Há qualquer coisa de semelhante entre a poesia e o estudo: há palavras e conceitos, há muito de memória e atenção. Qualquer coisa de conhecimento e compreensão do mundo e da vida.
Mas, ao contrário do estudo, há qualquer coisa na poesia que obriga ao percurso inverso. Obriga, de algum modo, a desaprender. Por isso, estudar poesia é aprender a desconhecer o mundo. Se o estudo nos dá as ferramentas para ver melhor a realidade, a poesia ensina-nos a desvê-la, a dar-lhe voltas: não a ver bem nem a ver melhor, mas a ver além e a ver por dentro. Também a ver diverso, a ganhar um olhar divergente, a assumir que a metáfora expande o que a lógica estreita. É um exercício de humildade e poder, de limitação e criatividade: o mundo é “assim”, mas eu posso mudá-lo, dar-lhe outro sentido, confundí-lo, mostrá-lo de outro modo, revelá-lo a partir de outras imagens, conhecê-lo noutras dimensões. Um verso é um berço.
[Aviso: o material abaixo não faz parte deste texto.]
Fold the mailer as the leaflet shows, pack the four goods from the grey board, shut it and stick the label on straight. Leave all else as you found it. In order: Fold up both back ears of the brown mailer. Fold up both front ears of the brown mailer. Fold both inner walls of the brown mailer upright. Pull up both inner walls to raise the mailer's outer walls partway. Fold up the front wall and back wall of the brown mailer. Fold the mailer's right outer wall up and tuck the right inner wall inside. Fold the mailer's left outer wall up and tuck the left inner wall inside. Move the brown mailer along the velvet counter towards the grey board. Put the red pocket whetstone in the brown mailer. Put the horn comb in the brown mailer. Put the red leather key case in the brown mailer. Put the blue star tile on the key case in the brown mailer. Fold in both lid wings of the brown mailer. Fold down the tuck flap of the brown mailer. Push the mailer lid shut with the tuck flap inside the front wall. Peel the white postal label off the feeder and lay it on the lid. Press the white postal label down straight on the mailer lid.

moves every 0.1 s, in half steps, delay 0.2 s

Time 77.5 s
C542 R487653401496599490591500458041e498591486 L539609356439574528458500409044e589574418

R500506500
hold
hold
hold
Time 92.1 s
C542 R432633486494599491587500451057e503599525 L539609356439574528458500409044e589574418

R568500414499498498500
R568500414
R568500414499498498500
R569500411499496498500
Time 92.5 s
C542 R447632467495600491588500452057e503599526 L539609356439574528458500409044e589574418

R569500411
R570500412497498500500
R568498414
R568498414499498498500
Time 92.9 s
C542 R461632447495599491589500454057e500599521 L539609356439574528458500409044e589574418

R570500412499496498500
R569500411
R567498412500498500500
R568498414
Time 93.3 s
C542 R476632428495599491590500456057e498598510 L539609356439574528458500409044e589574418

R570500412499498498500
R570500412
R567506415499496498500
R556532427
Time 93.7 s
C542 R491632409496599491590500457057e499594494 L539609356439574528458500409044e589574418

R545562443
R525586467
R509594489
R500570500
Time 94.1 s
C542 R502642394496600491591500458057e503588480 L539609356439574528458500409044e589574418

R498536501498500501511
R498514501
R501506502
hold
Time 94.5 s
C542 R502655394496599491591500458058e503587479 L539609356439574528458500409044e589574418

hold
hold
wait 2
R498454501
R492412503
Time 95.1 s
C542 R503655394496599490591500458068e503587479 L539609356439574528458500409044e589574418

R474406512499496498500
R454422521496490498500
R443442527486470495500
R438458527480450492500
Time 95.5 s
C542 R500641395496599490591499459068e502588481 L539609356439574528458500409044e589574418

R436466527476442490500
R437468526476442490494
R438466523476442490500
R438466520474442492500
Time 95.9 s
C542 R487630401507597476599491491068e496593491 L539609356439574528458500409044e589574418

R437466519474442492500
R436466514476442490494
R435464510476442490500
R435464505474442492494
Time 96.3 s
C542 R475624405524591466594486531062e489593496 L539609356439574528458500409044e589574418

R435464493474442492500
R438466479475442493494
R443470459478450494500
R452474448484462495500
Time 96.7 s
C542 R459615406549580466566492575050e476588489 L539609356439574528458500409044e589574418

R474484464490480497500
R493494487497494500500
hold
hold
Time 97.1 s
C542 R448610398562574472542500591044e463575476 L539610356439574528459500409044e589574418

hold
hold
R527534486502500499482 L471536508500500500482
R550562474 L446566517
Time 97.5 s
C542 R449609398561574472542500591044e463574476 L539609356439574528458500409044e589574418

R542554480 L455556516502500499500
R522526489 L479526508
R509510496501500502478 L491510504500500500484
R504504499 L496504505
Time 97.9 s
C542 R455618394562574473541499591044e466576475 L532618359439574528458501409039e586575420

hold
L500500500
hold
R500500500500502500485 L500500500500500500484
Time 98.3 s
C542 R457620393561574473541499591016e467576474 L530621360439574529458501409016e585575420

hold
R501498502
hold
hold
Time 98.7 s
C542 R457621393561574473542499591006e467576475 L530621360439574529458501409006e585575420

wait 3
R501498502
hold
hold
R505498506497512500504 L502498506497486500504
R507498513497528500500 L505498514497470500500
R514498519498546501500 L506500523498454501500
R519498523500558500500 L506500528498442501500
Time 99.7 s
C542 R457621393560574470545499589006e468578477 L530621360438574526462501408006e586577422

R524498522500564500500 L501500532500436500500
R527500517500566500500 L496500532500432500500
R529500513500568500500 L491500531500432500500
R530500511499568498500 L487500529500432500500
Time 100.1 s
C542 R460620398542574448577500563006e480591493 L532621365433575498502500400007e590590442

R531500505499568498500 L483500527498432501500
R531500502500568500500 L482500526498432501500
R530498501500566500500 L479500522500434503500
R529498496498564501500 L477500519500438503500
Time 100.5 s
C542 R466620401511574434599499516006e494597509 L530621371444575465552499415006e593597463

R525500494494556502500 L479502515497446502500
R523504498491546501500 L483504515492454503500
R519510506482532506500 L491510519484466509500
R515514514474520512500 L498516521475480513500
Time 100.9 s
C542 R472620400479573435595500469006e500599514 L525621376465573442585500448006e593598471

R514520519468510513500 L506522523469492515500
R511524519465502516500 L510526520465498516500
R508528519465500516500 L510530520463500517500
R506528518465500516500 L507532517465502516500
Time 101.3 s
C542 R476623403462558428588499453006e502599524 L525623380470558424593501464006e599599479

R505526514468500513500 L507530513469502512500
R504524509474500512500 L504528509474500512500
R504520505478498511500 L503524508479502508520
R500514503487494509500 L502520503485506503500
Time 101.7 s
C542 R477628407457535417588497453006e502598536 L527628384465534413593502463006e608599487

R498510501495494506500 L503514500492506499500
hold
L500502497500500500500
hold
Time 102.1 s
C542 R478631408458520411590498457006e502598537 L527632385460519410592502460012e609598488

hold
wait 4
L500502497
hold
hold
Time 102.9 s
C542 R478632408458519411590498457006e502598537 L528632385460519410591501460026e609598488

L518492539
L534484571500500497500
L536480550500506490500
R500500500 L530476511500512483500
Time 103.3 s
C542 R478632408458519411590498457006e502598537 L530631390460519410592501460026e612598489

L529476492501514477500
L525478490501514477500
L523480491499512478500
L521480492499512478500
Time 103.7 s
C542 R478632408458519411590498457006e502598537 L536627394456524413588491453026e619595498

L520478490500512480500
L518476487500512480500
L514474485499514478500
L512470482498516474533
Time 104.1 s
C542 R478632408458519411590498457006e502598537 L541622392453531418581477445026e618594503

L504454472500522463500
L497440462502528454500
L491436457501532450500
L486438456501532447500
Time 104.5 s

Muitas vezes o poema revela um segredo sem que o descubramos. A poesia pode trazer um segredo à luz sem lhe tirar a sombra. No estudo as palavras são exatas, na poesia procura-se exatamente a palavra capaz de ser um véu: o véu mostra e deixa entrever, mas a totalidade permanece silêncio e segredo. Acessível e comunicável, mas não totalmente.
Assim, estudar poesia é compreender que o mundo não se pode agarrar. Que a realidade, mesmo a mais exata e inamovível, é símbolo de tudo aquilo que vive dentro de nós. E viver a partir do símbolo é viver exatamente onde as coisas estão, mas deixar que elas nos levem onde realmente estamos. Podemos compreender que viver a partir deste ponto é aceitar a deslocação: sou transportado ao mais interior e fundamental da minha vida, o ponto mais interior que define tudo. Sabemos bem que esse ponto não vem nas letras. Está além delas.
Descobrir esse ponto é o ofício do poeta. Não é comunicá-lo eficazmente, nem explica-lo nem escancarar-lhe a porta de acesso. Mas descobri-lo e dizer “está aqui”. A sua função é uma criatividade atenta que lhe permite ver primeiro que os outros. E ver o quê? Ver um modo de ver. Encontrar um modo de comunicar suficientemente claro para ser comunicação e suficientemente obscuro para ser silêncio.
Compreender isto ensina-nos a respeitar o grande silêncio do mundo, o silêncio dos homens e mulheres: uma interioridade onde a vida se define, onde nada é completamente claro, onde as coisas verdadeiras e fundamentais não podem nunca ser completamente comunicadas em toda a sua extensão.
Porque por mais precisão que tenham as palavras “amor”, “morte”, “saudade”, “desejo”, “vida”, “escuro” e “luz”, bem sabemos como cada uma delas nos desloca muito além de si e de nós.
Talvez ninguém precise de poesia até que pelo menos uma destas palavras ecoe nas paredes internas. Mas, se nenhuma ecoa, talvez estejamos desatentos.
Podemos aprender daqueles e daquelas que guardaram os seus maiores segredos, acendendo-os na luz obscura dos versos. Souberam falá-los sem lhes descobrir a nudez.